Advertisement
YOU ARE HERE: LAT HomeCollectionsOpinion

Bone-Tired? You Need a Job in Europe

The work ethic in the EU wanes as time on the job expands in U.S.

Commentary

August 11, 2004|Niall Ferguson, Niall Ferguson is a professor of history at Harvard University. His latest book, "Colossus: The Price of American Empire," was published this year by Penguin.

Perhaps the most striking of all the differences between American and European working patterns relates to working hours. In 1999, according to the Organization for Economic Cooperation and Development, the average American in employment worked just under 2,000 hours a year (1,976). The average German worked just 1,535 -- fully 22% less. According to a recent U.S. study, the average Frenchman works a staggering 32% less.


Advertisement

Twenty-five years ago, this gap between U.S. and European working hours didn't exist.

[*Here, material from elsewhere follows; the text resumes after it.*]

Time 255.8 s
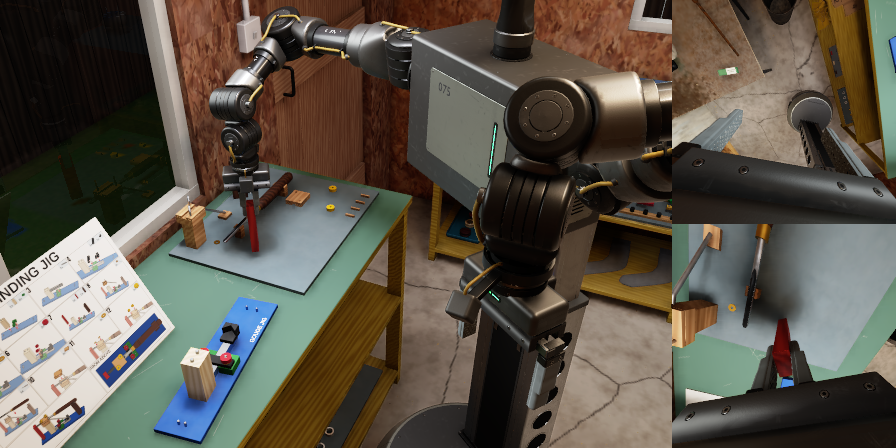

Between 1979 and 1999, the average American working year lengthened by 50 hours, or nearly 4%. But the average German working year shrank 12%. The same was true elsewhere in Europe.

How are we to explain this divergence? The obvious answer is European legislation like the French 35-hour week or the recent British reduction of the hours worked by junior doctors. Another theory points to differences in marginal rates of taxation.

But I see another possible explanation -- one that owes a debt to the German sociologist Max Weber's famous essay on "The Protestant Work Ethic and the Spirit of Capitalism," written a century ago.

Weber believed he had identified a link between the rise of Protestantism (and especially Calvinism) and the development of "the spirit of capitalism." I would like to propose a modern version of Weber's theory, namely "The Atheist Sloth Ethic and the Spirit of Collectivism."

You see, the most remarkable thing about the transatlantic divergence in working patterns is that it has coincided almost exactly with a comparable divergence in religiosity, both in terms of observance and belief.

According to the Gallup Millennium Survey of religious attitudes (conducted in 1999), 48% of people in Western Europe nowadays almost never go to church; the figure for Eastern Europe is just a little lower at 44%. In the Netherlands, Britain, Germany, Sweden and Denmark, less than one in 10 of the population now attends church at least once a month. Only in Catholic Italy and Ireland does more than a third of the population worship once a month or more often.

By contrast, more than twice as many North Americans as Europeans attend religious services once a week or more.

I do not say this is the sole explanation for the fact that London today is lethargic while New York toils away as usual. But there is surely something more than coincidental about the simultaneous rise of unbelief in Europe and the decline of Weber's work ethic.

If I weren't on holiday, I'd write a book about it.